Williams begins his masterpiece refutation of utilitarianism by quoting Friedrich Nietzsche: “Man does not strive for Happiness; only the Englishman does that”. The pun, of course, is on the influence that utilitarianism – and its attendant superficiality, itself fueled by a furor mathematicus – exerted upon the English (though nowadays upon Anglo-American philosophy more generally). Neither Cohen nor Williams ever struck me as particularly gloomy, even though they both engage, from their respective perspectives, with the complexity of life, a life that just is not as simplemindedly merry as some would want. So, I like to see Leonard Cohen as the Bernard Williams of music; or, if you prefer, Bernard Williams as the Leonard Cohen of philosophy. Going against the grain of their particular cultural contexts, each spoke about the complexity of our moral and emotional life.

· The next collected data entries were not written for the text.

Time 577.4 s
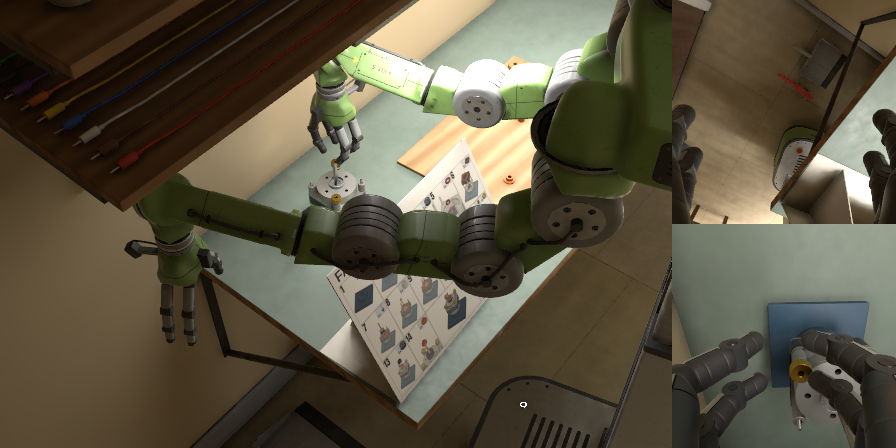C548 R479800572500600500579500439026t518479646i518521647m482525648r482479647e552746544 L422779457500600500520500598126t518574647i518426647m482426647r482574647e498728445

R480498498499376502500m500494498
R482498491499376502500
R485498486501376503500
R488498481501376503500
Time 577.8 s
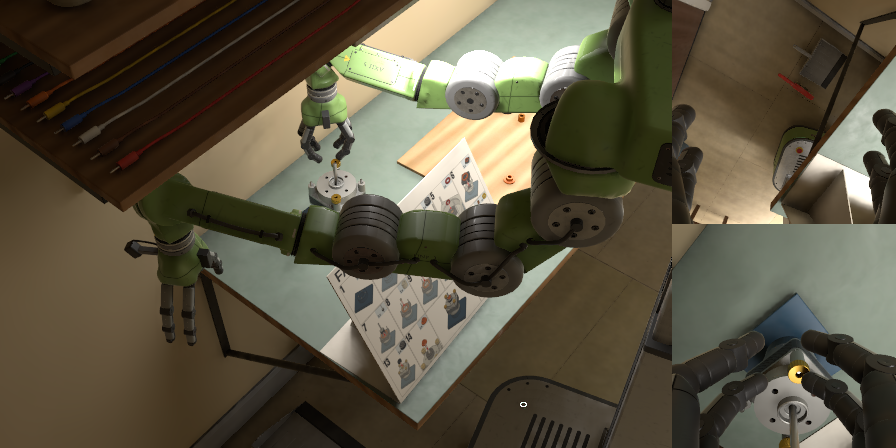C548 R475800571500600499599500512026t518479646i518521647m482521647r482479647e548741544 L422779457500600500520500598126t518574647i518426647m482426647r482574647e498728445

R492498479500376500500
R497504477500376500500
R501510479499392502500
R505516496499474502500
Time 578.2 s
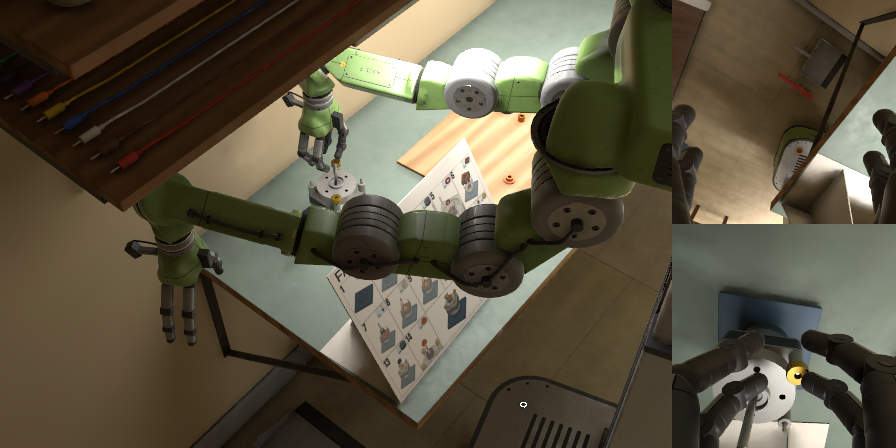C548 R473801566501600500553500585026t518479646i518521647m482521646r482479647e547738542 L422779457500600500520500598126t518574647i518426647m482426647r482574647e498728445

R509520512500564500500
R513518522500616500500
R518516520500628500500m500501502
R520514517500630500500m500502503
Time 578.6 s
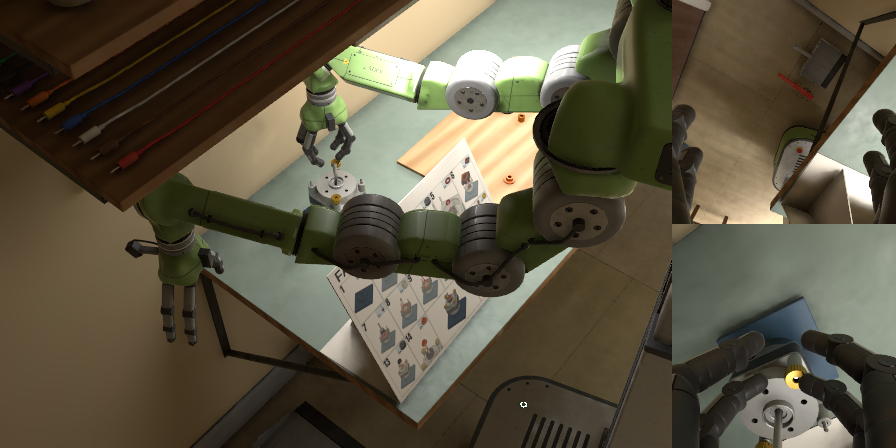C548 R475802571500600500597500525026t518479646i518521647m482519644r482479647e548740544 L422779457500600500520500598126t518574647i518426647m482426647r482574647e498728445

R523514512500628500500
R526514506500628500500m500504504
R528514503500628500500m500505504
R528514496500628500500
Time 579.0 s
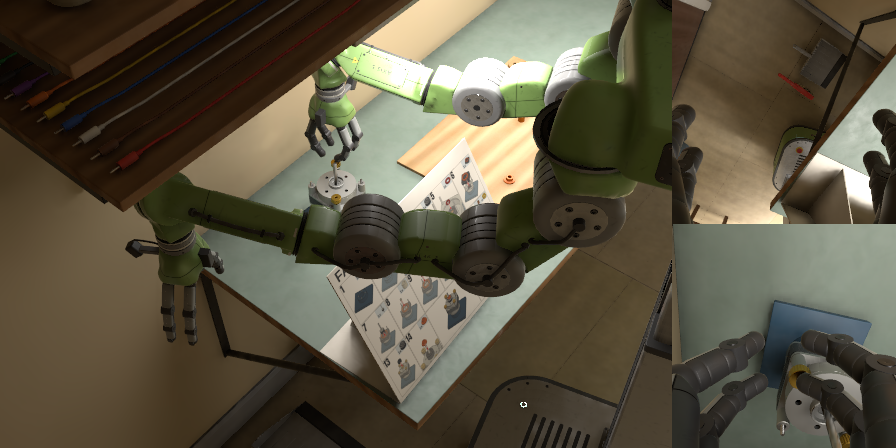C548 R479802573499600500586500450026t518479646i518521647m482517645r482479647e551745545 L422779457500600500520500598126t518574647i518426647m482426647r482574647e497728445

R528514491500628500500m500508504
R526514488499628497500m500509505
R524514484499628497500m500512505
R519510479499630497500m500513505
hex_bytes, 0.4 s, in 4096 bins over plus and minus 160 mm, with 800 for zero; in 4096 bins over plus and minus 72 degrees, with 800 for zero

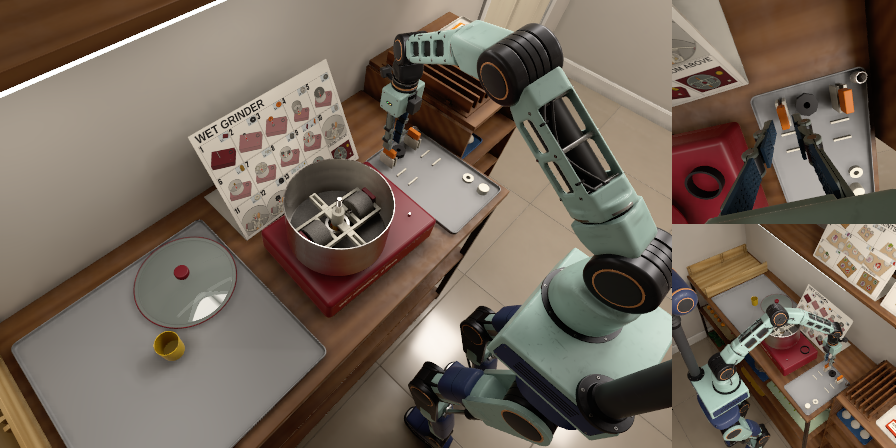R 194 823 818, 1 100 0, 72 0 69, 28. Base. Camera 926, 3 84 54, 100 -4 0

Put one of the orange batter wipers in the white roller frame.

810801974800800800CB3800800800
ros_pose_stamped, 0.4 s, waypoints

As I said at the outset, I do not wish to turn Cohen into a philosopher, but he was a perceptive witness to the complexities of human interactions, and to human frailties and imperfections. Complicated characters and scenes, antiheroes, and “beautiful losers” of the sort theorized by Williams often inhabit Cohen’s songs. I can here just offer glittering glimpses:
On the incongruity between destiny and merit, recall his lines in Came so far for Beauty:
I Practiced on my Sainthood
I gave to One and All
But the rumours of my virtue
They moved her not at all.
Relatedly, on the unavoidability of tragic choices, recall One of Us Cannot be Wrong:
I heard of a Saint who had loved you
I studied all night in his school
He taught that the duty of lovers
is to tarnish the Golden Rule.
On the dignified ambivalence of the cuckolded Cohen’s confession to his wife’s lover in Famous Blue Raincoat:
What can I tell you, my brother, my killer?” What Can I possibly say? I guess that I miss you, I guess I forgive you”. I am glad you stood in my way.
On the Heraclitean echoes as to the proximity of opposites in Take This Longing:
I would like to try to your charity
until you cry:
‘Now you must try my greed’
On the tension between justice and compassion, in A Singer Must Die:
I will ask for the mercy that you love to decline,
where the defendant further tells his judges:
I thank you, I thank you for doing your duty, you keepers of Truth, you guardians of Beauty. Your vision is right. My vision is wrong. I’m sorry for smudging the air with my song.
And so on, and on, and on.
November 9 2016 was, if I may quote from what I think was Cohen’s only cover (though one which he injected with remarkable new meaning, by singing the famous Canadian traditional to the tune of Mariachi music) “un jour, triste et pensif”. That day found me in New York City, walking not far from Cohen’s beloved Chelsea Hotel, when I received a phone call from my partner telling me about Cohen’s passing. It already was very much a sad and pensive day for me, as I in vain tried to comprehend the results of the United States elections a few hours earlier, and as the lines from Un Canadien Errant: mon pays, malheureux were very much in my mind. At the worst time, Cohen’s voice has become still, he will indeed sing no more. But I want to believe that even when it gets scary out there, it may make sense to say well never mind, it’s ugly but we have his music.